Холодное блюдо - Щепетнов Евгений. Страница 15
– Не так! – злобно огрызнулся Ангус, чувствуя, как кровь бросилась ему в голову. То ли от ярости, то ли от возмущения и стыда. – Я уже сказал, не буду этого делать! Никогда! И ни за что! Всему есть пределы, и это мой предел! Я не буду убивать детей!
– Тогда их убью я… – Голос Левана был тихим, скучным, обыденным. Таким обыденным, что впавший в ярость Ангус вначале не осознал смысла слов.
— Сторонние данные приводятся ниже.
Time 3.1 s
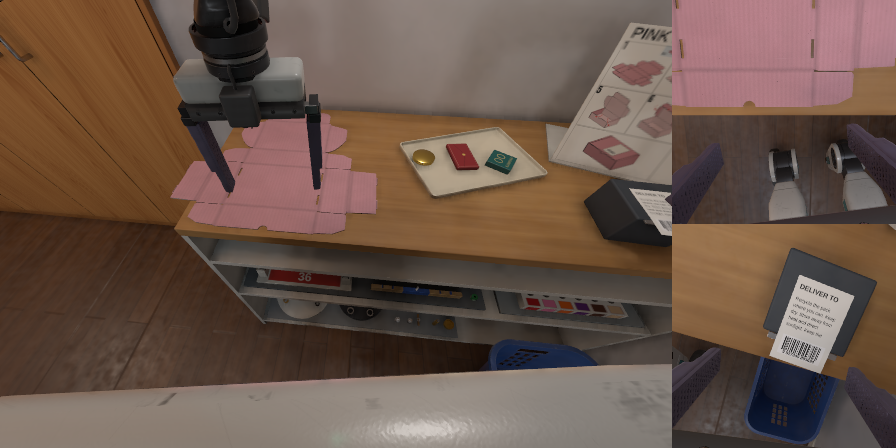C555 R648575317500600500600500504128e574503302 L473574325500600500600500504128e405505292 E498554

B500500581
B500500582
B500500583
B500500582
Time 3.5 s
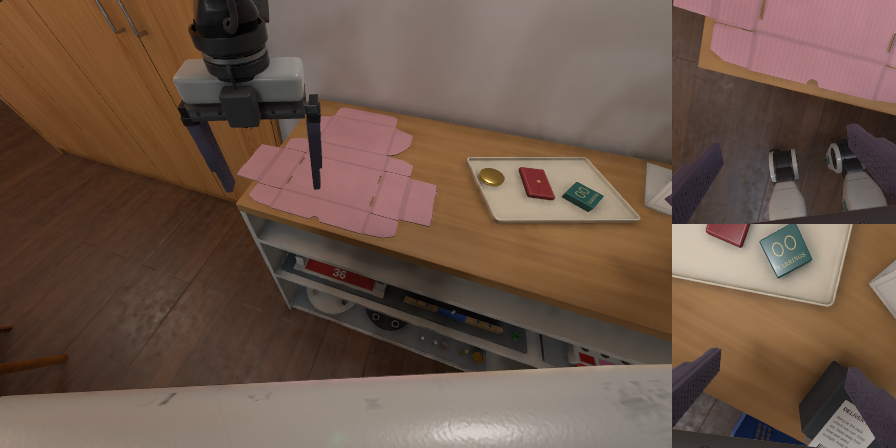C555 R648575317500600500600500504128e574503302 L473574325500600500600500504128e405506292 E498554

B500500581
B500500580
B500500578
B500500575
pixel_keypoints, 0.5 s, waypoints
А когда осознал – окаменел, побледнел и пристально посмотрел на Левана.
– Как… убьешь? Что значит – убьешь?!
– Как убью? Например, перережу глотку. Или сверну шею. Вначале одному, потом другому. И буду так убивать, пока ты не согласишься на наши требования. Убью всех этих – приведу новых. И снова буду убивать. И ты будешь виноват. Ты!
Он ткнул пальцем в сторону Ангуса, будто хотел его проткнуть, и тот едва заметно отшатнулся, чем вызвал внутреннюю усмешку Левана. Но на круглом, мрачном лице парня не отразилось ничего из тех эмоций, что он испытывал сам.
– Ты не посмеешь! – выдохнул Ангус, и Леван укоризненно покачал головой:
– Знаешь ведь, что посмею. И сделаю. И только ты можешь их спасти. Делай из них магов! Делай! Какая-то часть умрет, да, но остальные выживут! А так они умрут все. Все, понимаешь? Клянусь тебе, умрут!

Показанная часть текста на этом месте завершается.